Continous Integration (CI) is the practice of continuously (and automatically) testing every change a developer makes. So automated tests become an integral part of the development process providing direct feedback on changes made. [...] Davey Shafik's article on Composer's Lock File explains the typical usage of composer install and update. The key takeaway is that developers should run composer update manually to explicitly update individual dependencies while composer install should be used in automated processes. This principle includes automated test environments.

He points out that using the lock file method reproduces the vendor directory exactly as it is in production and what it means for failures in your automated tests. He also talks about methods to improve the build performance to reduce time spent during the generation of the environment, including the use of the Composer cache data. He includes a few flags you can pass to Composer to reduce not only the libraries it installs but also how it fetches their contents.

In an interesting thread on the /r/php subreddit on Reddit.com, a user noticed that Google is indexing Composer files that are in the document root of PHP applications. These files, like "composer.json" and "composer.lock" can provide detailed information about which packages and libraries are in use in the application (information disclosure).

The problem is that these files are placed in the web root of the application and not in a folder one level up, a recommended practice. The post links to a Google search that shows an example of current sites with the issue.

Another comment in the same post also reminds users not to have things like their ".git" files in the document root either as they can provide valuable information to would be attackers about your application's code. Things can be done to prevent direct access to these files in the web server configuration but it's far better to restructure the application to have them in a parent directory of the actual web root.

In his latest post Phil Sturgeon talks about a point that's been argued on both sides of the Composer users out there - whether or not to commit the "composer.lock" file. Phil talks some about it in his article and suggests that you should commit it for applications but not for components.

If you and your employees are a little vague with your composer.json specifications and you don't have a composer.lock then you can end up on different versions between you. Theoretically, if component developers are using SemVer and you're being careful then you should be fine, but keeping your lock in version control will make sure that the same version is on your dev teams computers. This will happen every time you run $ composer install. If you are on Heroku or EngineYard then this will be used for the deployment of your production components as a built in hook, which is awesome.

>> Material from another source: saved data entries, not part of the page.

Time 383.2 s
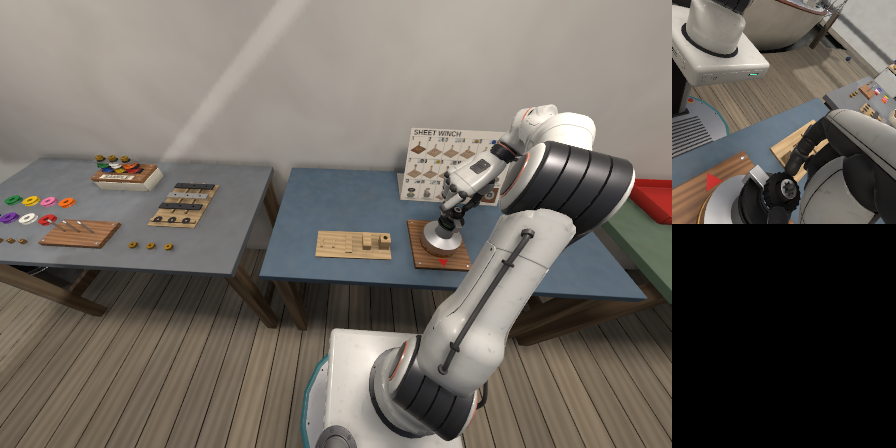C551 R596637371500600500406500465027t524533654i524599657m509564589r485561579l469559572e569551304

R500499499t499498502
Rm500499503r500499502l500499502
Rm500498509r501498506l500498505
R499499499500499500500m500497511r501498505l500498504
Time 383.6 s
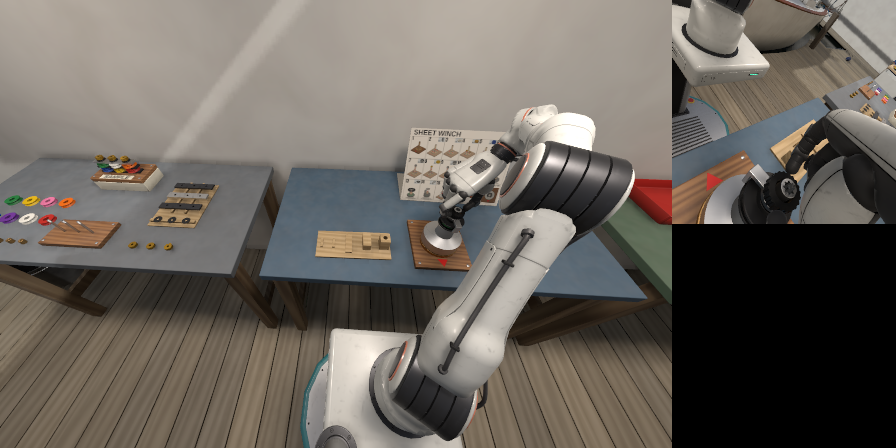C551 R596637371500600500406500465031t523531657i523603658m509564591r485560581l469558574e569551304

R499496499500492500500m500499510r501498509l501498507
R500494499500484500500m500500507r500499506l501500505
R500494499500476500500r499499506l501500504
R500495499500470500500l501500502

He mentions an article from Davey Shafik, this being his reaction to it. He suggests, though, that an absolute of "always commit for components" may be too much and could potentially cause other problems. He points out that since the "composer.lock" handling is local to the directory, you can hit up against version requirement issues between them in your application as a whole. He wonders "how strict is too strict" when defining dependencies and some things to think about (like your users) when making the choice to upgrade the libraries you use.